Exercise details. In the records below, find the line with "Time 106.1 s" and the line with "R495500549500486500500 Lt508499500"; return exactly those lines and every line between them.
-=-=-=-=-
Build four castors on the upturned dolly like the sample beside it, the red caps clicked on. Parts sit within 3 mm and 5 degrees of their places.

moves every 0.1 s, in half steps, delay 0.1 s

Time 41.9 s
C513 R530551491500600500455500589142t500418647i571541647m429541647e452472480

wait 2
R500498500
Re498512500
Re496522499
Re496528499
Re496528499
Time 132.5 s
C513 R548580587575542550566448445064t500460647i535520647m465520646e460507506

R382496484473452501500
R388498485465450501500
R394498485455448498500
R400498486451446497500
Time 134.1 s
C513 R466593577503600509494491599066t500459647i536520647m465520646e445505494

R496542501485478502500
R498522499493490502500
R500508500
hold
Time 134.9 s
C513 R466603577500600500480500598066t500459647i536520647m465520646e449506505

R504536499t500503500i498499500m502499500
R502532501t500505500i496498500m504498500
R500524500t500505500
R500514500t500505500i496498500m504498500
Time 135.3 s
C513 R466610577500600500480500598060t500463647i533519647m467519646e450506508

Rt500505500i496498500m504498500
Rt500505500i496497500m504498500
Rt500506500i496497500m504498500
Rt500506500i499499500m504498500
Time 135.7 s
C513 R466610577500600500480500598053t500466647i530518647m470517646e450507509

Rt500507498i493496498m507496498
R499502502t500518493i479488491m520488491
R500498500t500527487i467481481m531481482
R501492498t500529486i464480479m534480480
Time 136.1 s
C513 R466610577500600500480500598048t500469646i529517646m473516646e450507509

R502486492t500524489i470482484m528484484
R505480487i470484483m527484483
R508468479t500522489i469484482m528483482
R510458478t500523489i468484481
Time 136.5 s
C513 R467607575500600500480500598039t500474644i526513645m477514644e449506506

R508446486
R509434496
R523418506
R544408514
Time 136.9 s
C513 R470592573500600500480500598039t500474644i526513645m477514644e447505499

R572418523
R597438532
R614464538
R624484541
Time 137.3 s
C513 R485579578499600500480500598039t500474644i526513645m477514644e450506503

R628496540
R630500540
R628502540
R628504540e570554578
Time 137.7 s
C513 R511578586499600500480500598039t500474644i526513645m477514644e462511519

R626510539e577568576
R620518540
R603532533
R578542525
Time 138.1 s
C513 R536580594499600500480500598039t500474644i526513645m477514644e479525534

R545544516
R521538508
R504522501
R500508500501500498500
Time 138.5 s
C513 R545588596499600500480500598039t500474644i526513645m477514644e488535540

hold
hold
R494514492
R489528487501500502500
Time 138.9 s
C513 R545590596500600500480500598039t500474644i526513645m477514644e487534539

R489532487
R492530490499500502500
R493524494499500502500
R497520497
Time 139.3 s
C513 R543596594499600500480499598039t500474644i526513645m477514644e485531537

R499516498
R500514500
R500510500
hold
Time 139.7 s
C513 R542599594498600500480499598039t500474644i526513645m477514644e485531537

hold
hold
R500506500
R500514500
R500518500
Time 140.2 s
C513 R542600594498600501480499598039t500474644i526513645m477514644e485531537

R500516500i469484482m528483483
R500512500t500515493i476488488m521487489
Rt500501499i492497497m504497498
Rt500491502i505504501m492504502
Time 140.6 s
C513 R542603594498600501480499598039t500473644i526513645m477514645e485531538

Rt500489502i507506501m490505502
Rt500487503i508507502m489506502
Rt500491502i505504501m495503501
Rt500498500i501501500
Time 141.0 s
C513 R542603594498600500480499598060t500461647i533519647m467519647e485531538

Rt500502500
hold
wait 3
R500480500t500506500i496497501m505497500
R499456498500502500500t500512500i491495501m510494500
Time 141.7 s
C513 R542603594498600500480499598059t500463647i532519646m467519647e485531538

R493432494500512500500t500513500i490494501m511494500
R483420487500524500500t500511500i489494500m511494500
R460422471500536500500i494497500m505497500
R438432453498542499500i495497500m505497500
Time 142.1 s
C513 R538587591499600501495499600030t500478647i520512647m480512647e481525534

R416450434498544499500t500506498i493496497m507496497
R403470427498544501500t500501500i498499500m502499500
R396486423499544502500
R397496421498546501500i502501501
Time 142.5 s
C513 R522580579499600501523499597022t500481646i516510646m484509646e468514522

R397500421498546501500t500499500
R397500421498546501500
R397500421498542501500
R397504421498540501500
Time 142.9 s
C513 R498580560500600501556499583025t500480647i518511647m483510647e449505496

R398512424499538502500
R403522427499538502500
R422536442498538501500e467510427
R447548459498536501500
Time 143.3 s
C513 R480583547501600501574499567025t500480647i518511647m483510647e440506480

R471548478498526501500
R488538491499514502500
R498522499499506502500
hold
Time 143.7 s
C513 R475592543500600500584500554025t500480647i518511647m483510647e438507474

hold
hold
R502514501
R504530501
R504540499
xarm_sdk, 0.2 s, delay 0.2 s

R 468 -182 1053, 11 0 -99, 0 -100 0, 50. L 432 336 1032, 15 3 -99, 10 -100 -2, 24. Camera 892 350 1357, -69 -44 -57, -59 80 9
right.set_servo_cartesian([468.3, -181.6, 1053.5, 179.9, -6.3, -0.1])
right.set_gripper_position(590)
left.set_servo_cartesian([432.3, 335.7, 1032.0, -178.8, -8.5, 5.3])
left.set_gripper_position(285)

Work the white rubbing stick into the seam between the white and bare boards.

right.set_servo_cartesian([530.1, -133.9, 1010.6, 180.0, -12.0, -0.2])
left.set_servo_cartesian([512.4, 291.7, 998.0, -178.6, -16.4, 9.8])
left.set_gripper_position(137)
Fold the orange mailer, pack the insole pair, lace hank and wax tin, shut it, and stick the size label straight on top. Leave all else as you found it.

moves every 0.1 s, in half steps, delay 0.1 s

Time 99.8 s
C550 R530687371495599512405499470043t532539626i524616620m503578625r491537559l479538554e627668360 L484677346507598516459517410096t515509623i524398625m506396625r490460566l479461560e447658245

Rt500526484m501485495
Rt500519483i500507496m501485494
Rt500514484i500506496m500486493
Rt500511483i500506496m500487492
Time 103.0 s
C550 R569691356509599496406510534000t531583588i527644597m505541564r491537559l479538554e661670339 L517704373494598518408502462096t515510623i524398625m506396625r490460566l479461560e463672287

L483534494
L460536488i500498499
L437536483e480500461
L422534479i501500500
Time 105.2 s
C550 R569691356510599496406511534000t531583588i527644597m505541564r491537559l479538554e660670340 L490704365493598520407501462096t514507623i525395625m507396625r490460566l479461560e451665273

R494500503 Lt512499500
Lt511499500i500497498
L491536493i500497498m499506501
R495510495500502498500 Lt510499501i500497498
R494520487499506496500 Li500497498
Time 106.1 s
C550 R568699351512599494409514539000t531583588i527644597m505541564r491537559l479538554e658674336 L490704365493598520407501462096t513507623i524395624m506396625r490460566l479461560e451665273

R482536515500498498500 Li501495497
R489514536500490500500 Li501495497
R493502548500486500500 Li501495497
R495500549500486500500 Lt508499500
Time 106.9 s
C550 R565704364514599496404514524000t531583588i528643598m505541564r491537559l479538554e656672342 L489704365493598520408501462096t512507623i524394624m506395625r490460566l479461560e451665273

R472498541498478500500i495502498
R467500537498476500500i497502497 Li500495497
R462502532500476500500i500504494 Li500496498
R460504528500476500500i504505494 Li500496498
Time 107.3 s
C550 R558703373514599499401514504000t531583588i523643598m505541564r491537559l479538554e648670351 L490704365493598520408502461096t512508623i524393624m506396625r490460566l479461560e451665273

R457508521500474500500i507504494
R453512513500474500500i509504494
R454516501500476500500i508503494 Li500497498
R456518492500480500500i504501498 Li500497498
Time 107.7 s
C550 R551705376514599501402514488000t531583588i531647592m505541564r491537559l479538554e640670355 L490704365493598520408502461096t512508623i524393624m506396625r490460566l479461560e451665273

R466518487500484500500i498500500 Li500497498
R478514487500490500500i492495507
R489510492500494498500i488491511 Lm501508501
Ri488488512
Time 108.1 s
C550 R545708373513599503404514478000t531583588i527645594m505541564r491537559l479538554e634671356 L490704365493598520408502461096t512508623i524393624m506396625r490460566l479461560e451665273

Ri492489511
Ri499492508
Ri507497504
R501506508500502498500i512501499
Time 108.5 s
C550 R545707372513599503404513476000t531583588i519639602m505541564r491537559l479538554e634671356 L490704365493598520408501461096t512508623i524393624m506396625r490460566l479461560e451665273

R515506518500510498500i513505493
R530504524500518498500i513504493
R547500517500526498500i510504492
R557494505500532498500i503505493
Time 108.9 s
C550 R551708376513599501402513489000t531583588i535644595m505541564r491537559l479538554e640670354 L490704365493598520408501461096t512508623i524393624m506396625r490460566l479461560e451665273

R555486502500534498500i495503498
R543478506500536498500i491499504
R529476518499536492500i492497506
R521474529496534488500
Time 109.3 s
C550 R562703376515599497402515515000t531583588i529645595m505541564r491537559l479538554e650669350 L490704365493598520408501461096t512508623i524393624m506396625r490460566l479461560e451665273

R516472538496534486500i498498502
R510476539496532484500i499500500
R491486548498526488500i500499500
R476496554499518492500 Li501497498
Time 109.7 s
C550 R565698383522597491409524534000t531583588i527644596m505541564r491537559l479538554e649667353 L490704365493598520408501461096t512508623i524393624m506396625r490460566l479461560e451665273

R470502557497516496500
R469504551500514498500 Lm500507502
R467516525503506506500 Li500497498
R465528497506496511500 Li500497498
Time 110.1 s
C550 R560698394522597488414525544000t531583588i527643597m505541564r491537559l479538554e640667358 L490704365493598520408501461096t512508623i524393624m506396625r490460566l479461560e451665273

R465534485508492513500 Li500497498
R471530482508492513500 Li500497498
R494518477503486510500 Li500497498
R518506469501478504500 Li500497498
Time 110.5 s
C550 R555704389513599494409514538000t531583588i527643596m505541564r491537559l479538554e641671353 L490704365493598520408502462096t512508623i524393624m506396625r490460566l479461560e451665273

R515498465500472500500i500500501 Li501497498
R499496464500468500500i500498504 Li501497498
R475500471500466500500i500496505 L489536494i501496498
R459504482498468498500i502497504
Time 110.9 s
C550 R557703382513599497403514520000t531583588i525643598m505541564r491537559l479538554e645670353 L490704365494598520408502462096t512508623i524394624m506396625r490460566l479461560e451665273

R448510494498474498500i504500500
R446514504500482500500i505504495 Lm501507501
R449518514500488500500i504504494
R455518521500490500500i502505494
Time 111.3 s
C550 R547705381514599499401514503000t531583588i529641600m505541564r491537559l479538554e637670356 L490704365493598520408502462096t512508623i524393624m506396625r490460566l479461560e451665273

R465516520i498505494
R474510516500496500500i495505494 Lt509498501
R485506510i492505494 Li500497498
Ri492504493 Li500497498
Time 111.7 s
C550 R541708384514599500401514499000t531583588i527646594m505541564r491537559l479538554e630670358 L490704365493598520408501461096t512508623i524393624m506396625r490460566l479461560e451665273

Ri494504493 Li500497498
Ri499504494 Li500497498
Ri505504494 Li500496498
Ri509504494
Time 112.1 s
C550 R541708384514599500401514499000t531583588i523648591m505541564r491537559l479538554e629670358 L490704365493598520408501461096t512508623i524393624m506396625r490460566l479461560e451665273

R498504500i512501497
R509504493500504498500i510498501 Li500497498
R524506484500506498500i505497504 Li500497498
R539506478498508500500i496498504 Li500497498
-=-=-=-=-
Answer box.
Time 106.1 s
C550 R568699351512599494409514539000t531583588i527644597m505541564r491537559l479538554e658674336 L490704365493598520407501462096t513507623i524395624m506396625r490460566l479461560e451665273

R482536515500498498500 Li501495497
R489514536500490500500 Li501495497
R493502548500486500500 Li501495497
R495500549500486500500 Lt508499500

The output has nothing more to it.